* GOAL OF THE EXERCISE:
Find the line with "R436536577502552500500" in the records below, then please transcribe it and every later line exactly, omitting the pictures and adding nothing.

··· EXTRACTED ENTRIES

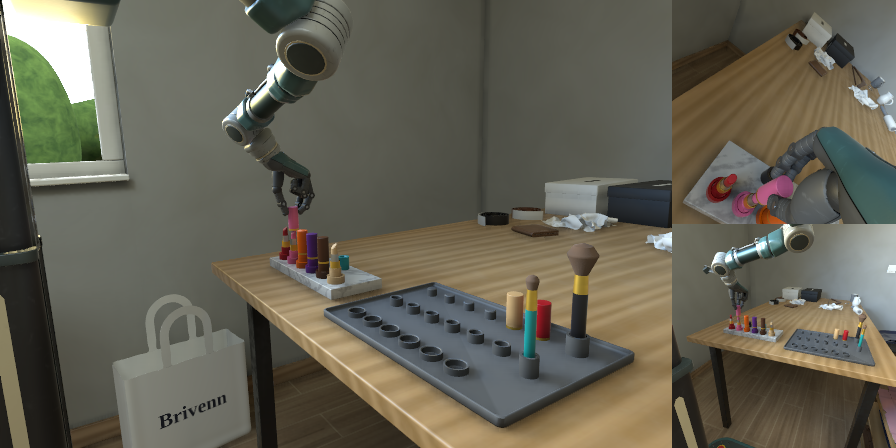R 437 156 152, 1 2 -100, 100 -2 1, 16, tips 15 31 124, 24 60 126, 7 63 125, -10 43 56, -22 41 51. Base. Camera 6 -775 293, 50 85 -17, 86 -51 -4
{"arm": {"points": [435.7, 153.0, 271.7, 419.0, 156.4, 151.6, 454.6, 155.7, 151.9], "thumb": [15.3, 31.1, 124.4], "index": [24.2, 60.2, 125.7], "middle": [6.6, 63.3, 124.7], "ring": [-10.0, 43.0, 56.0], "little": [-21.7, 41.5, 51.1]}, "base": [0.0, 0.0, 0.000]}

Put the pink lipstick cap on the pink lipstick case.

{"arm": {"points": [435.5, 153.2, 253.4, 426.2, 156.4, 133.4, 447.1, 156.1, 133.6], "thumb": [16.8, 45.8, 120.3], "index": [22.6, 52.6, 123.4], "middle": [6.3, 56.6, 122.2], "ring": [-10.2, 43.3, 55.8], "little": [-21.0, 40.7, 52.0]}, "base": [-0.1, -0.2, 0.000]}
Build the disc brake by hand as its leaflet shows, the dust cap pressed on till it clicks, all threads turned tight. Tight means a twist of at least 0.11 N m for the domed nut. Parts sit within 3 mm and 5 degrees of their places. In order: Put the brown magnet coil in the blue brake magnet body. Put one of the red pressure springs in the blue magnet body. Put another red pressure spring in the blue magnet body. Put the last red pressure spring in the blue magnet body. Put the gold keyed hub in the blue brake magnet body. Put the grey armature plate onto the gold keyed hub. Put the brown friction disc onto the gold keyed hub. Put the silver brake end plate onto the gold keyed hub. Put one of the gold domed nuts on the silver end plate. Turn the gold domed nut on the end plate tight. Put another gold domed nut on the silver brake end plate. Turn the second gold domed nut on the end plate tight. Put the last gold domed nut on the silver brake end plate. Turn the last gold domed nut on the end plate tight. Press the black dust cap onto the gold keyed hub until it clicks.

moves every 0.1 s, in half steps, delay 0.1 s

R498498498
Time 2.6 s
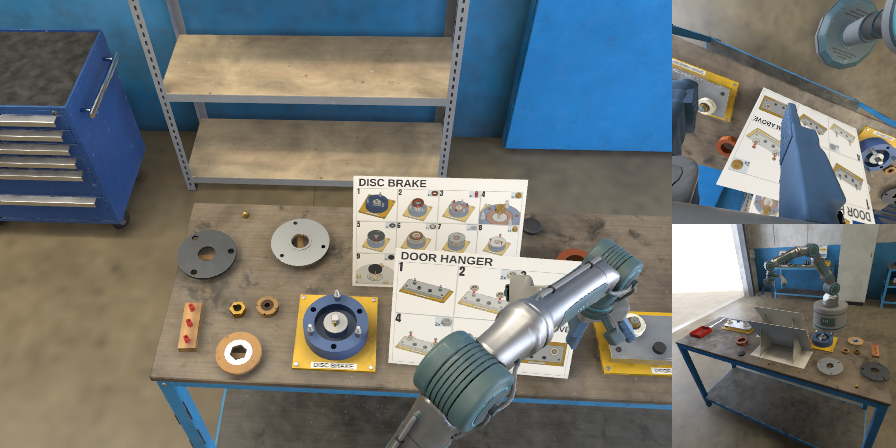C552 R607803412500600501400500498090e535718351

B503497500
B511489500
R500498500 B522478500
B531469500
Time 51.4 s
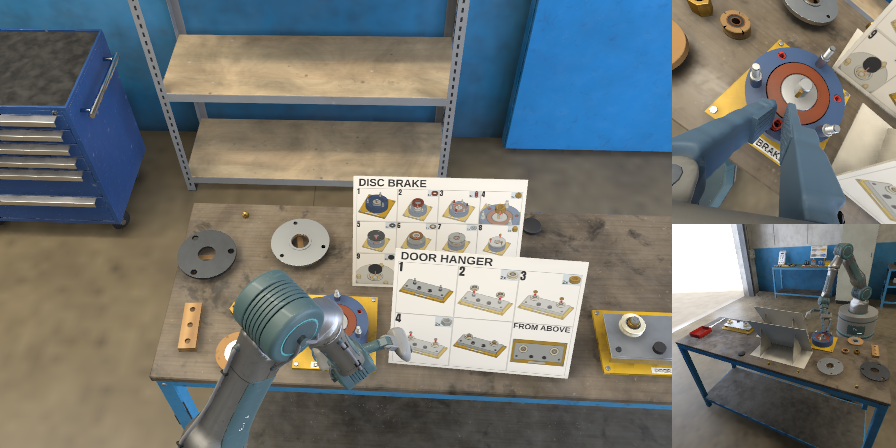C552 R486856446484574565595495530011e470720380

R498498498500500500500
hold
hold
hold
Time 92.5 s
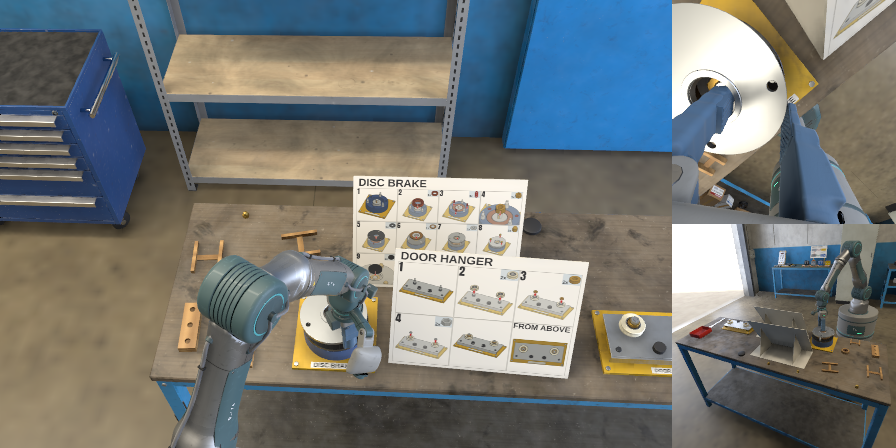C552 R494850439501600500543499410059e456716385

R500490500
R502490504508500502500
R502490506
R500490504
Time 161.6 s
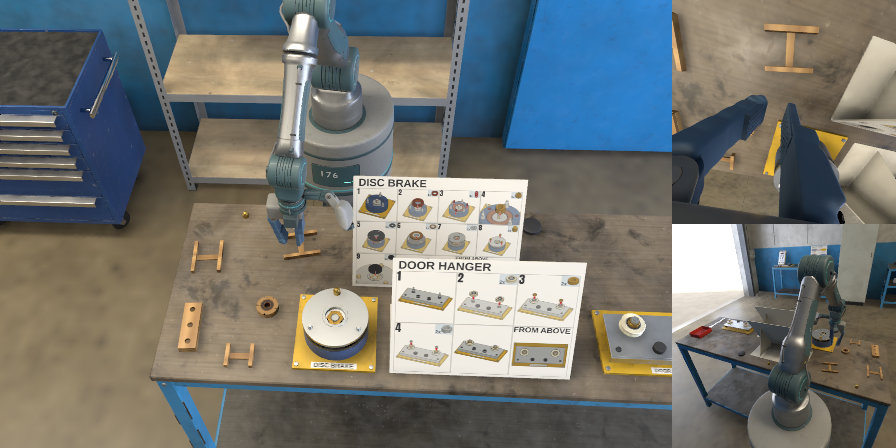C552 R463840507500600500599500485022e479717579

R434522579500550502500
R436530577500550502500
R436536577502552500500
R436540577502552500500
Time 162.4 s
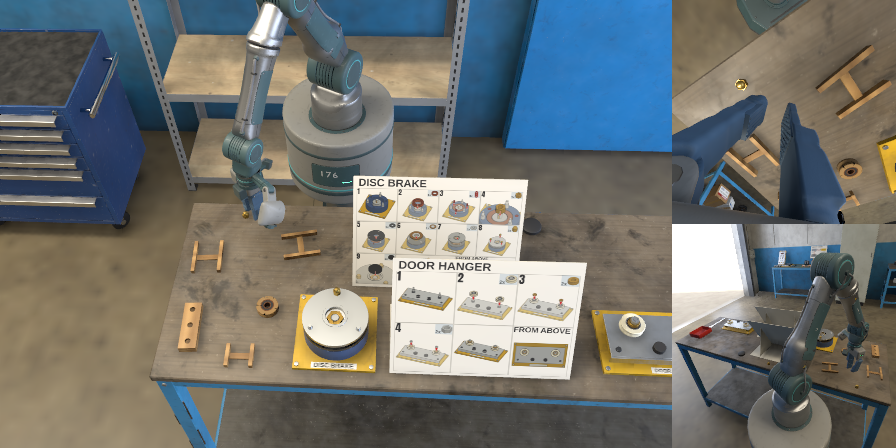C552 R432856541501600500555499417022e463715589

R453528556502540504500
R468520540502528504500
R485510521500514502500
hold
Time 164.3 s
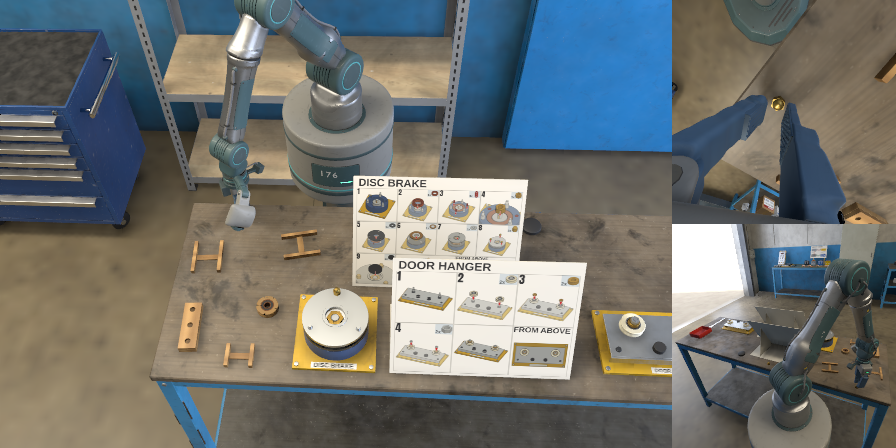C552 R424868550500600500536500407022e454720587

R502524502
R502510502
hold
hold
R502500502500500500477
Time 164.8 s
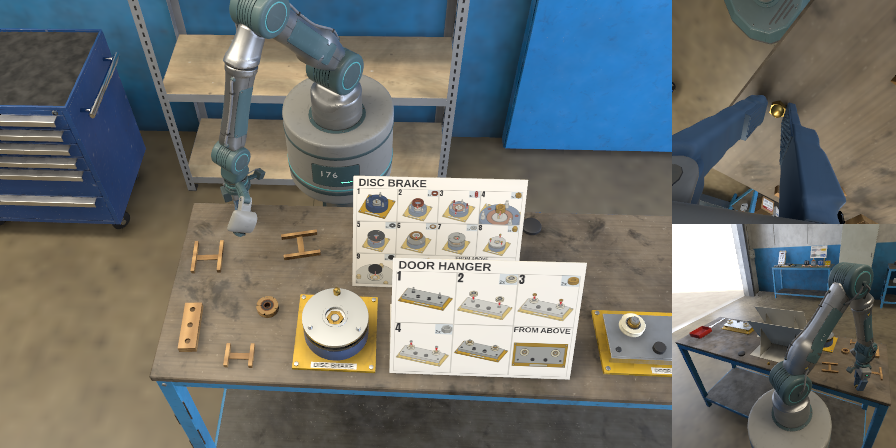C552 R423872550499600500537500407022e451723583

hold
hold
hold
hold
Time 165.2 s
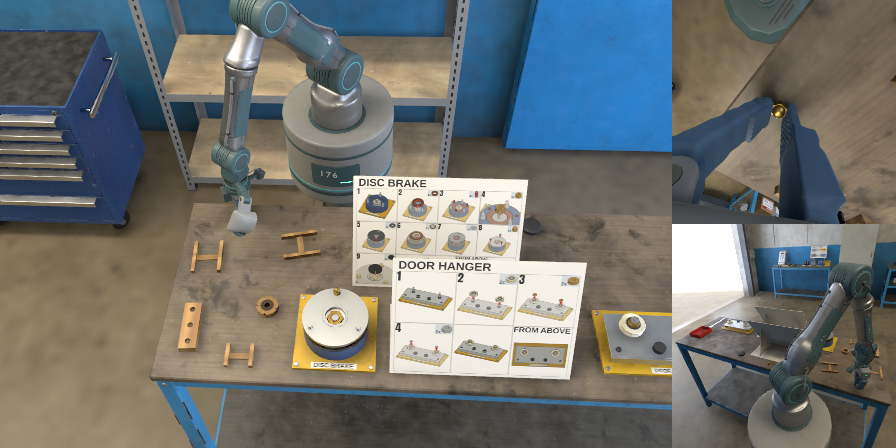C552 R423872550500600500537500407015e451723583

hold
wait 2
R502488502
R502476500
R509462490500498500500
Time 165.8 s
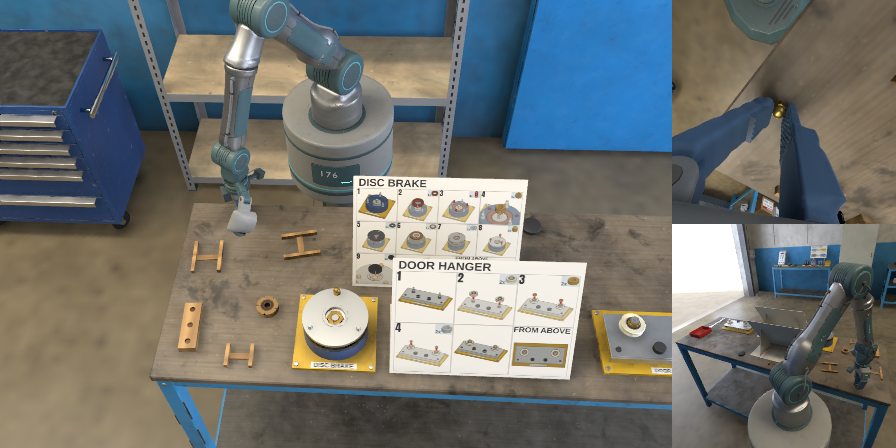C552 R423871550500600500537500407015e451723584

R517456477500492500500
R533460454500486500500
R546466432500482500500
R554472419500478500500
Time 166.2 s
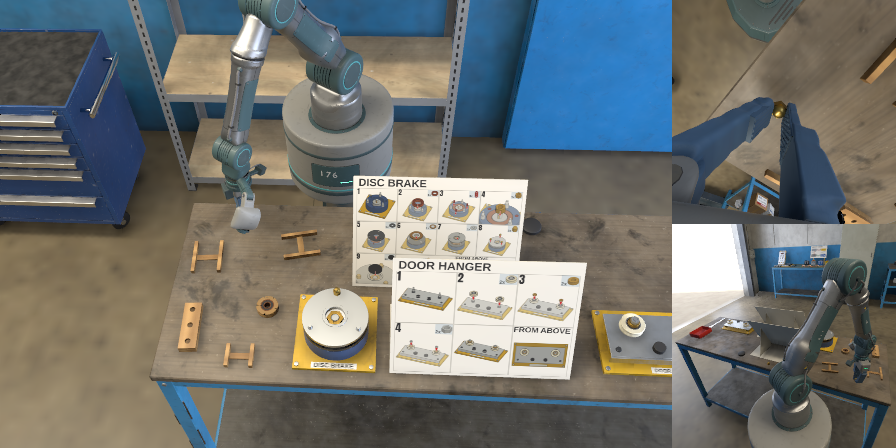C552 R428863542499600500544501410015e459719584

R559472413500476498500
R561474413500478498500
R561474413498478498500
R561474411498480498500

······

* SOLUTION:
R436536577502552500500
R436540577502552500500
Time 162.4 s
C552 R432856541501600500555499417022e463715589

R453528556502540504500
R468520540502528504500
R485510521500514502500
hold
Time 164.3 s
C552 R424868550500600500536500407022e454720587

R502524502
R502510502
hold
hold
R502500502500500500477
Time 164.8 s
C552 R423872550499600500537500407022e451723583

hold
hold
hold
hold
Time 165.2 s
C552 R423872550500600500537500407015e451723583

hold
wait 2
R502488502
R502476500
R509462490500498500500
Time 165.8 s
C552 R423871550500600500537500407015e451723584

R517456477500492500500
R533460454500486500500
R546466432500482500500
R554472419500478500500
Time 166.2 s
C552 R428863542499600500544501410015e459719584

R559472413500476498500
R561474413500478498500
R561474413498478498500
R561474411498480498500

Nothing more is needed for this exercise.